Reflections on sunday: Fate always has the last laugh!

Sometimes one can’t help wondering if the continent of Africa is not forever cursed. A few days ago, television screens worldwide were awash with pictures of columns of wretched Congolese refugees trekking to only-God-knows-where.

Friday, November 07, 2008

Sometimes one can’t help wondering if the continent of Africa is not forever cursed. A few days ago, television screens worldwide were awash with pictures of columns of wretched Congolese refugees trekking to only-God-knows-where.

In a country that is bursting at the seams with all sorts of wealth, some Congolese, with the assistance of those accursed Interahamwe, are up in arms to deny their fellow citizens the right to live on their shared land. In the process, many innocent Congolese are dying in the resultant war, if not the attendant hunger and disease.

In Somalia, clans are pitted against one another; in Sudan, the light-skinned are at the throats of the dark-skinned. There is the Djibouti-Eritrea eminent flare-up, the Ethiopia-Eritrea threat of a repeat, the Zimbabwe impasse, the Niger delta and Maghreb problems, etc.
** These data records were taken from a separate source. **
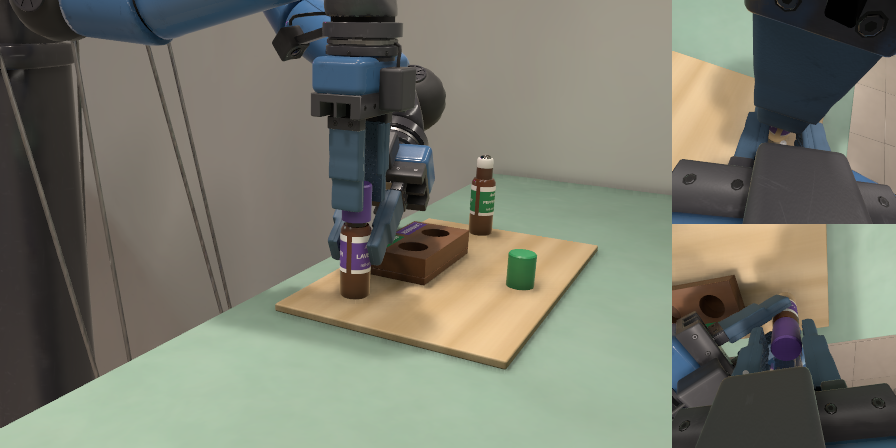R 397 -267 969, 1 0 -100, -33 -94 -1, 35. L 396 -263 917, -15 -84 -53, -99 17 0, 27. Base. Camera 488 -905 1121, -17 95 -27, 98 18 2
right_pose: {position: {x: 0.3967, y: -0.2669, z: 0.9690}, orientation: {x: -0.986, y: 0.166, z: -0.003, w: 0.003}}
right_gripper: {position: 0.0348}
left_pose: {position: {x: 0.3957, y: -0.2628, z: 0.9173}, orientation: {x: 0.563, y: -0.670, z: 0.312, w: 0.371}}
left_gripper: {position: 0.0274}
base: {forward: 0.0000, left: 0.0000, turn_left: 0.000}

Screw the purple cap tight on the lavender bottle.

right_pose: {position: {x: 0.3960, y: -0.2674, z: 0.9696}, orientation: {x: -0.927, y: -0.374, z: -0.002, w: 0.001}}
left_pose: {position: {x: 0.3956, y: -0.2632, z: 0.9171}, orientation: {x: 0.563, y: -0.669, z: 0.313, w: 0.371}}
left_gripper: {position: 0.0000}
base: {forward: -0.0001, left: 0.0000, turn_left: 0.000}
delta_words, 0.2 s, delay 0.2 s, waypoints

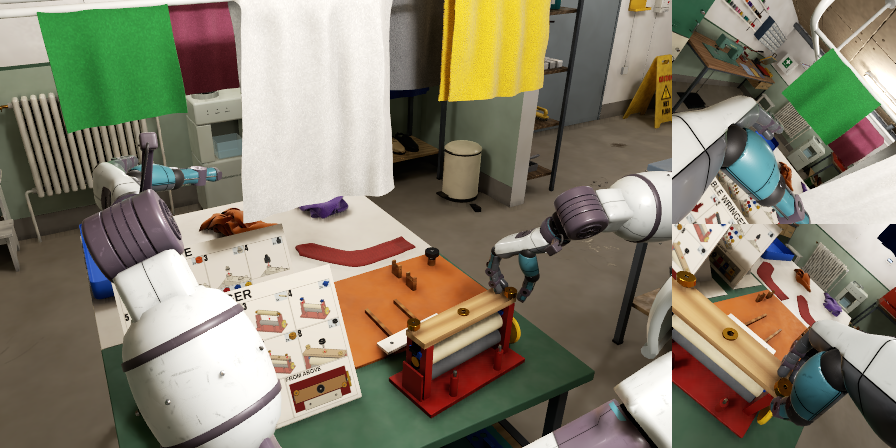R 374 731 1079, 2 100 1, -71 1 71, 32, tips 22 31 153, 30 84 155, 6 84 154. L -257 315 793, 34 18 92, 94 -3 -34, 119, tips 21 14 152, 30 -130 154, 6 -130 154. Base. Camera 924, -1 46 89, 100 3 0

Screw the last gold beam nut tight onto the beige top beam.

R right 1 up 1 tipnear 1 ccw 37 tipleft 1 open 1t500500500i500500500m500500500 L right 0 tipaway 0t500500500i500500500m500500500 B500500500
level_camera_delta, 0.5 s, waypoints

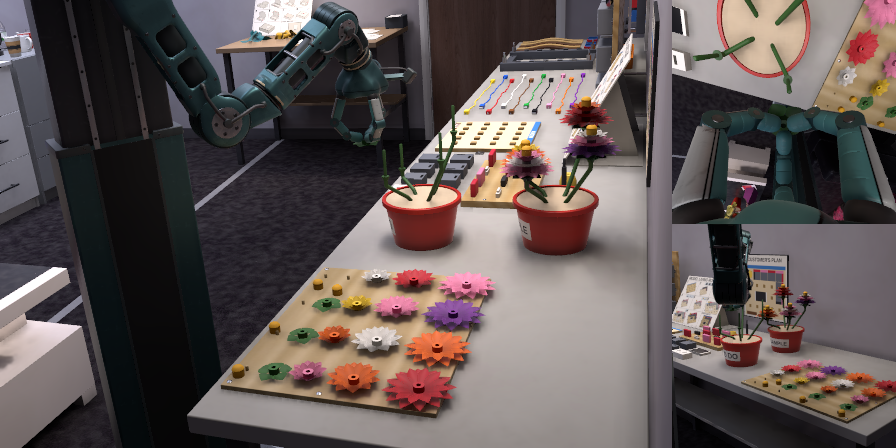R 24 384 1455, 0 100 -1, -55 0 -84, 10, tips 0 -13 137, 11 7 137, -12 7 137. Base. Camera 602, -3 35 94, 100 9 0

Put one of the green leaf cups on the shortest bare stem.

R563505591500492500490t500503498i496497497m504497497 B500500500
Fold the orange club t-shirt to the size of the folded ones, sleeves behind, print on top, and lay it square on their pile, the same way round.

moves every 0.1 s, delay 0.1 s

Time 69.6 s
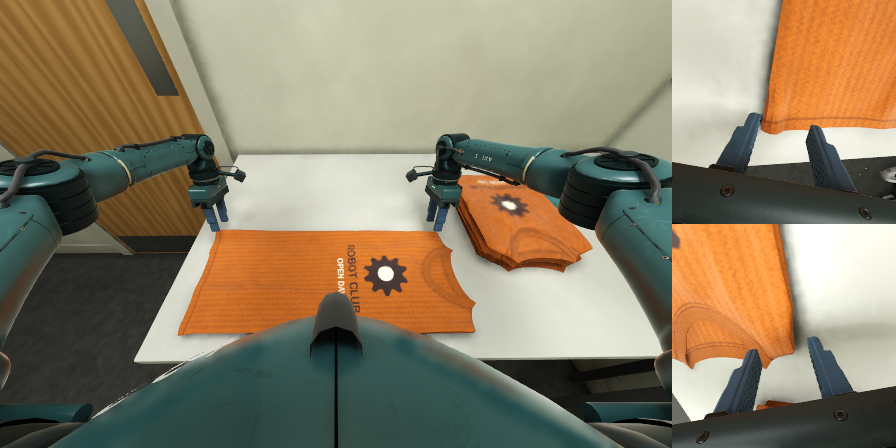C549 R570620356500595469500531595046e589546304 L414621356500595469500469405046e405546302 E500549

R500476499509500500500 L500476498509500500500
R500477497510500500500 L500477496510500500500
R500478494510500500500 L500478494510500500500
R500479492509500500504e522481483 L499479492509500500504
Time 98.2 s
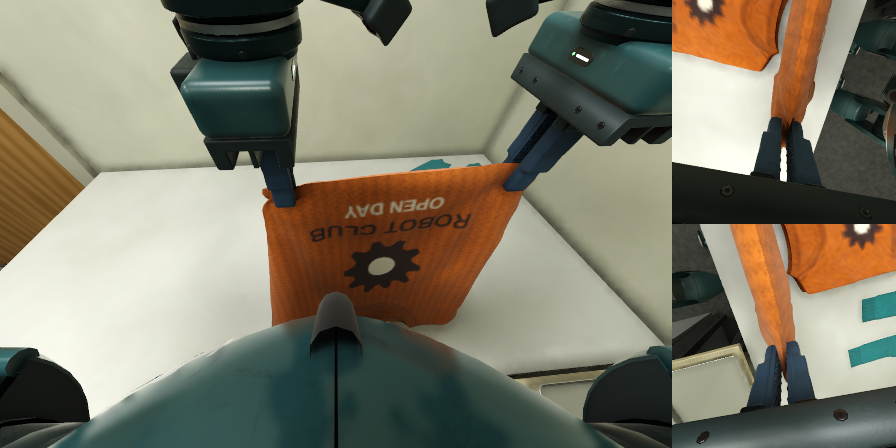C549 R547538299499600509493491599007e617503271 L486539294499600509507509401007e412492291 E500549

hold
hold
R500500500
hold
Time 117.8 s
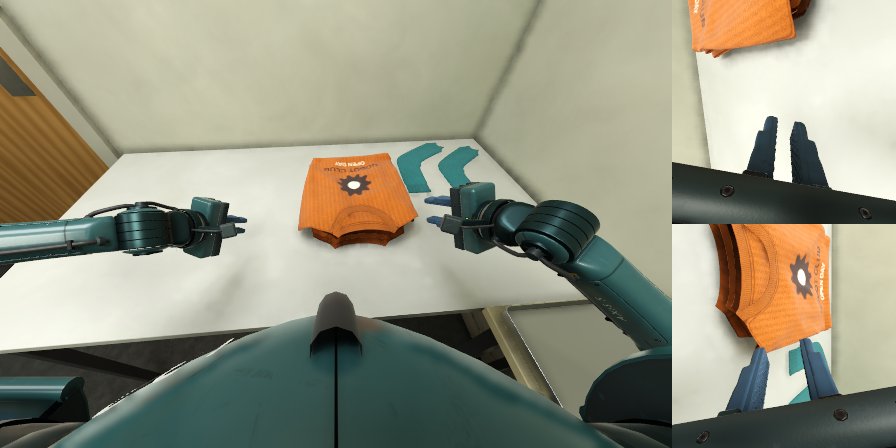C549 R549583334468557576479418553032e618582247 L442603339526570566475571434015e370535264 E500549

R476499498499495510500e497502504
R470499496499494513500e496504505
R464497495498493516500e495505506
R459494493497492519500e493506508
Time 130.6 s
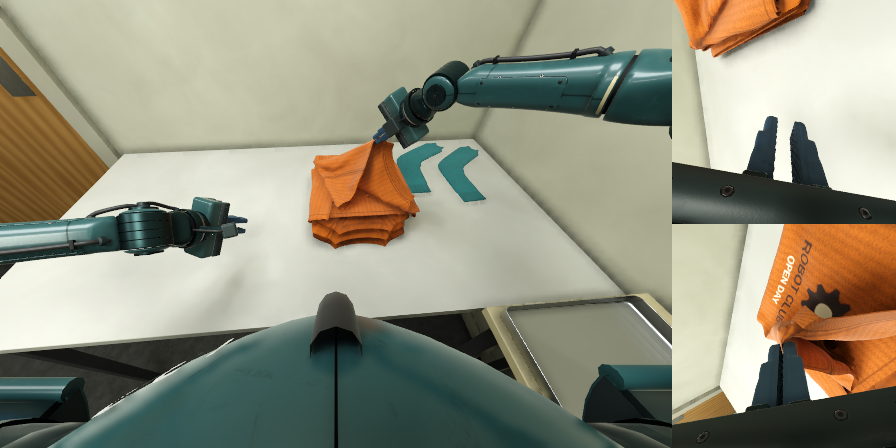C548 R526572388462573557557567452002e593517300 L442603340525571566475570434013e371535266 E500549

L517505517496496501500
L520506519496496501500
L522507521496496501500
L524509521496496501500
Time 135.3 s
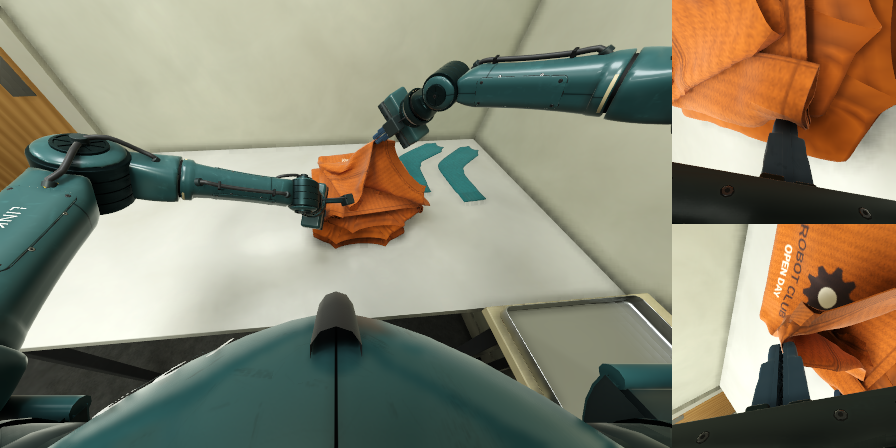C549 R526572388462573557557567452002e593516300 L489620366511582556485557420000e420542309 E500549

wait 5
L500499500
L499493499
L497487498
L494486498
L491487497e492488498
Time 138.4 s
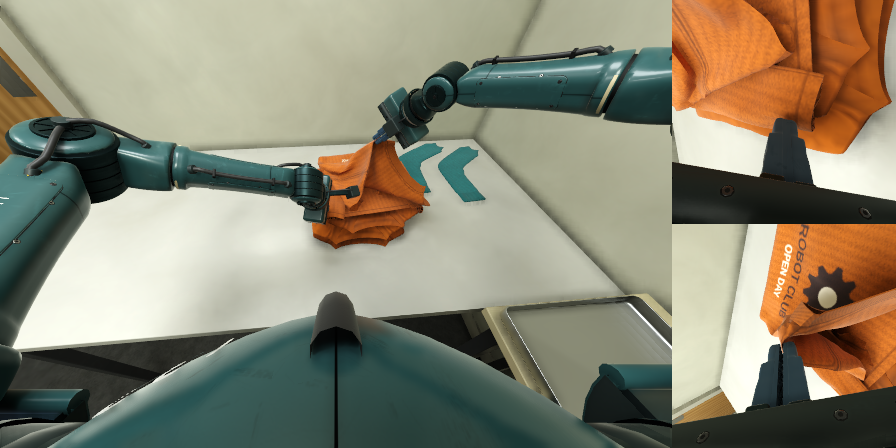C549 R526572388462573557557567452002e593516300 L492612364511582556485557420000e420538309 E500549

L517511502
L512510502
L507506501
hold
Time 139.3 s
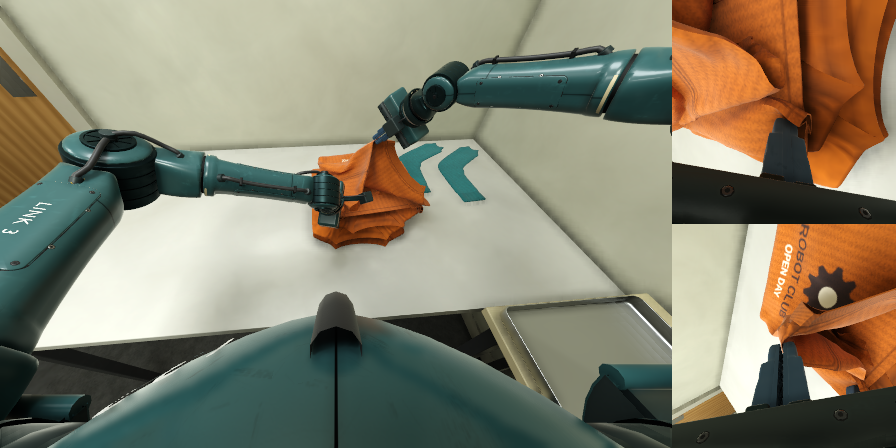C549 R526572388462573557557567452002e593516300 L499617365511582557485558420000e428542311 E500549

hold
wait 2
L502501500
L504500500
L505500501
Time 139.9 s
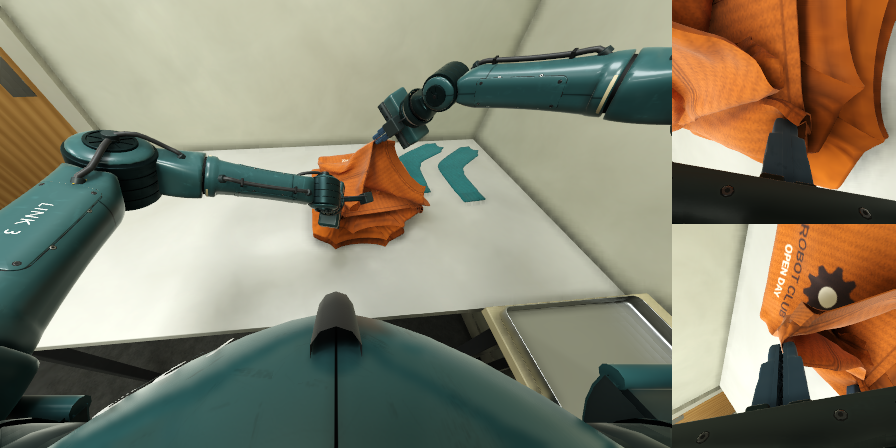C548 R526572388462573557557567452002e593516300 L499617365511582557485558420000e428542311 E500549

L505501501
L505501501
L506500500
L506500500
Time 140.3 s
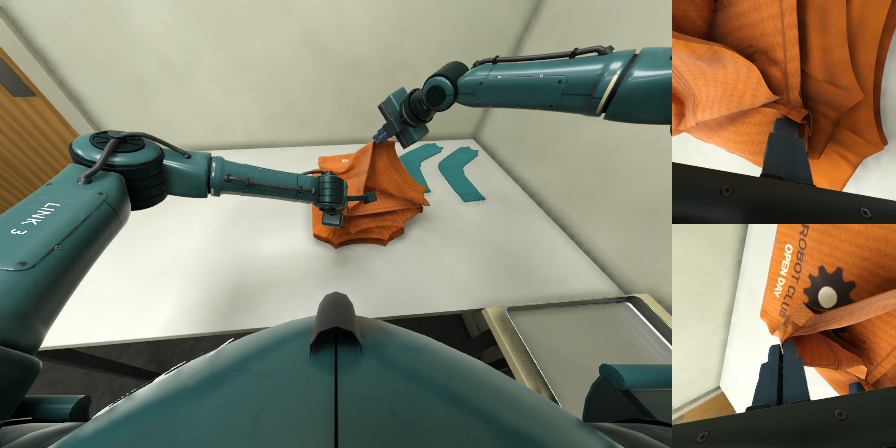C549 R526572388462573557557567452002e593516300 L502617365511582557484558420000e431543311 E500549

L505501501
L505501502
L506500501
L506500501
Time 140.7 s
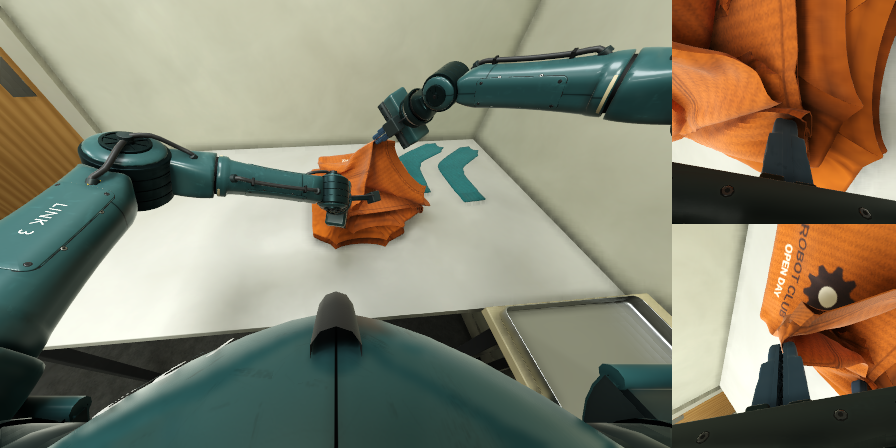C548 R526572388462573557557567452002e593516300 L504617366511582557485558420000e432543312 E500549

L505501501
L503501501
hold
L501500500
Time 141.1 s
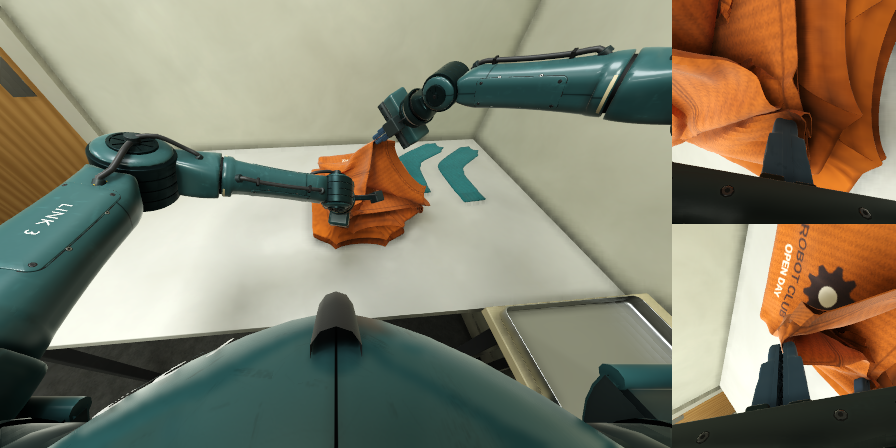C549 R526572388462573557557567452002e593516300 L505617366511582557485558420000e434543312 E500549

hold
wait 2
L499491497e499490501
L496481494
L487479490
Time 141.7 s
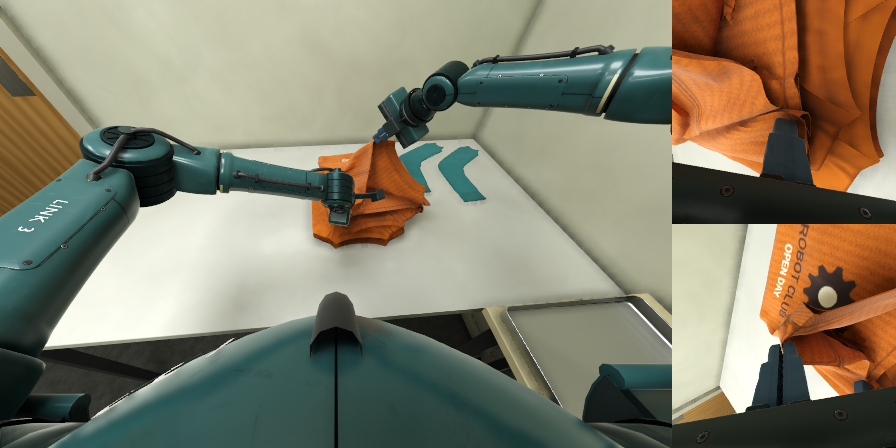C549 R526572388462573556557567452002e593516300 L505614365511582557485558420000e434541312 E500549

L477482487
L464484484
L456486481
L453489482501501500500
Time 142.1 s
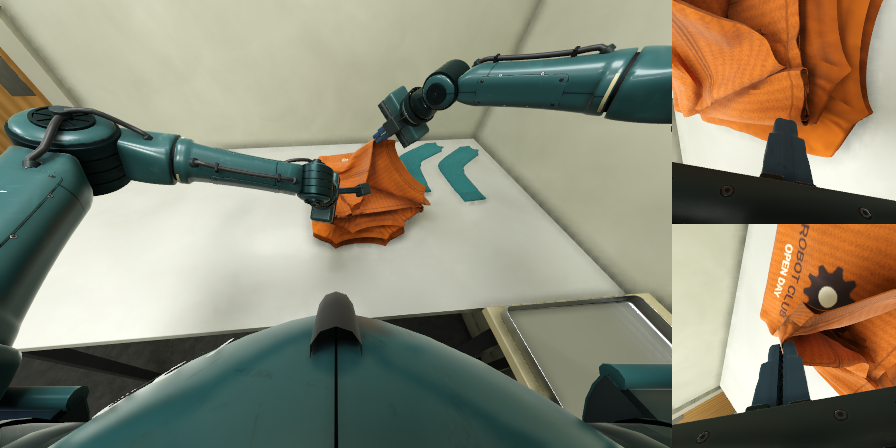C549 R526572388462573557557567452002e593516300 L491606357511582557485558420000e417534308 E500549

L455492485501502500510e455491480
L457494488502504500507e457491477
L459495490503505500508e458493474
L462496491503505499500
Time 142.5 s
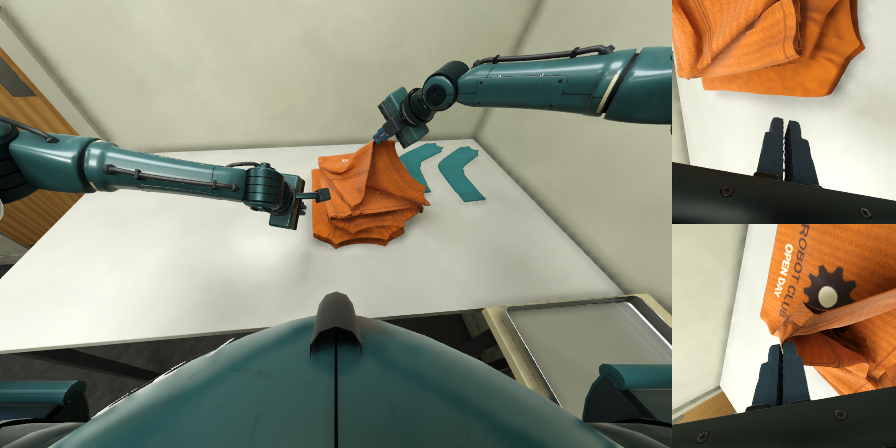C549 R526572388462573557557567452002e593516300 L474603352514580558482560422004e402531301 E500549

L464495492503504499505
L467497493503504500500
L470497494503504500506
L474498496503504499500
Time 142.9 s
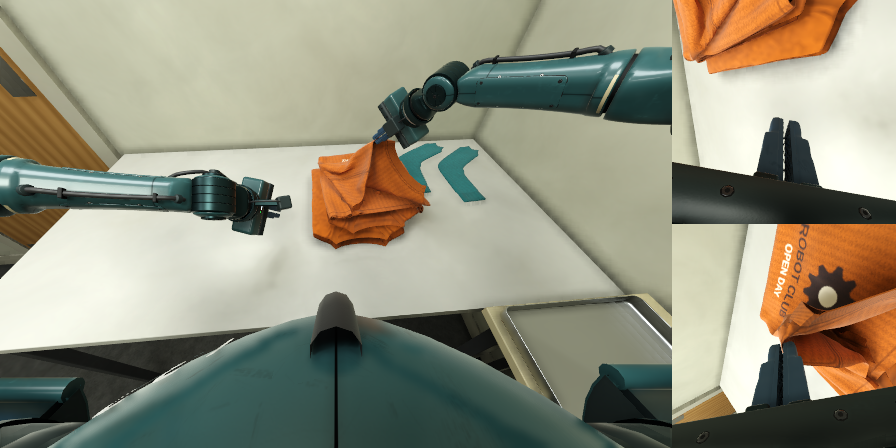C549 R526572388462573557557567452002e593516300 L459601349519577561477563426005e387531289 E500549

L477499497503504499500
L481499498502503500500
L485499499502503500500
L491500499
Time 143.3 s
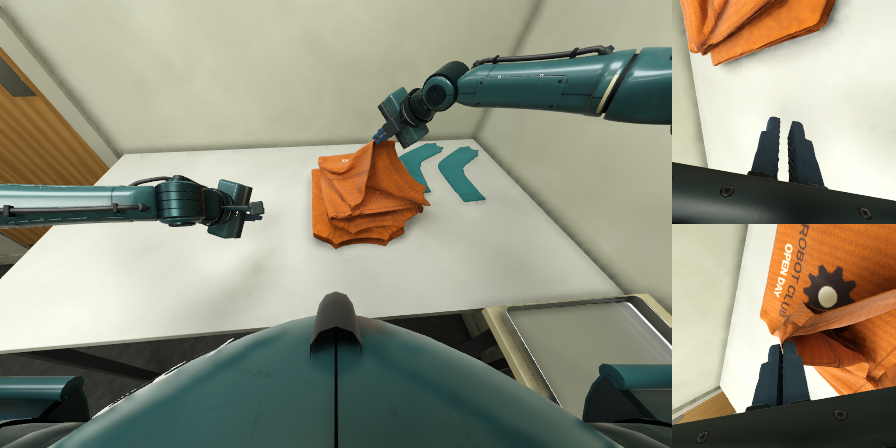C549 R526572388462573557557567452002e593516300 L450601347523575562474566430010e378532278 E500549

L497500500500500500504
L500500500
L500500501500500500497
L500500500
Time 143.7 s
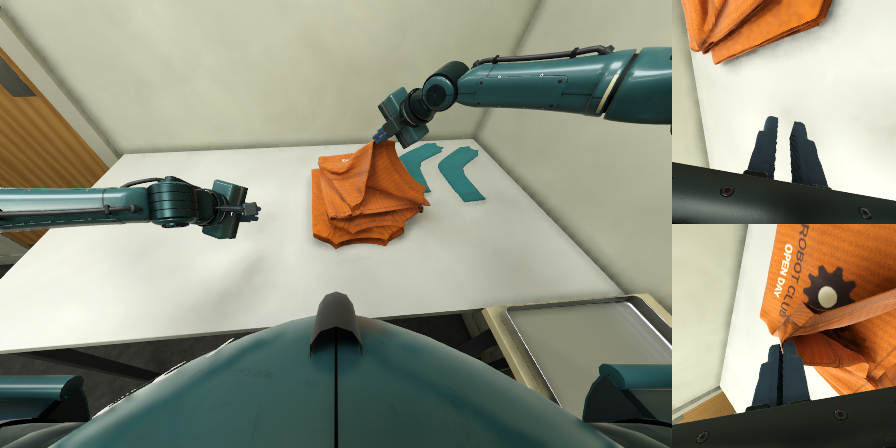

In Rwanda here, we all remember only too well how this riches-for-self syndrome led to the near-extinction of Rwandans. That’s how we lost over a million compatriots in 1994, while over two million had languished in exile for almost four decades, before that.

Even much earlier, that same syndrome in the same Kivu region, of eastern D. R. Congo, almost confined many of us to an early death. But for having more than the proverbial nine lives of a cat, we wouldn’t be here with you today!

It was 1964 and we were in our second year of settling in as refugees. We had been hounded out of Rwanda four years prior to that, at the hands of bloodthirsty Parmehutu adherents who claimed a privileged monopoly of newly-independent Rwanda. 

In Kivu as refugees, we did not wish to claim any of the Congolese wealth, since ours was a temporary sojourn, yet some Congolese people saw us as a threat. That is why that year they descended upon us with all manner of implements of death.

Our group included two Rwandan warriors who could have given a thorough thrashing to an entire army of spear-wielding ‘Ba-Congoman’, as Congolese men were known. One of the warriors was known as Nyarwaya (RIP) and the other, Kanyafu (RIP).

Nyarwaya was a giant of a man who towered over other men like a mountain. As for Kanyafu, he was a tiny man, as his name indicates. In his hands, however, two sticks were a formidable weapon.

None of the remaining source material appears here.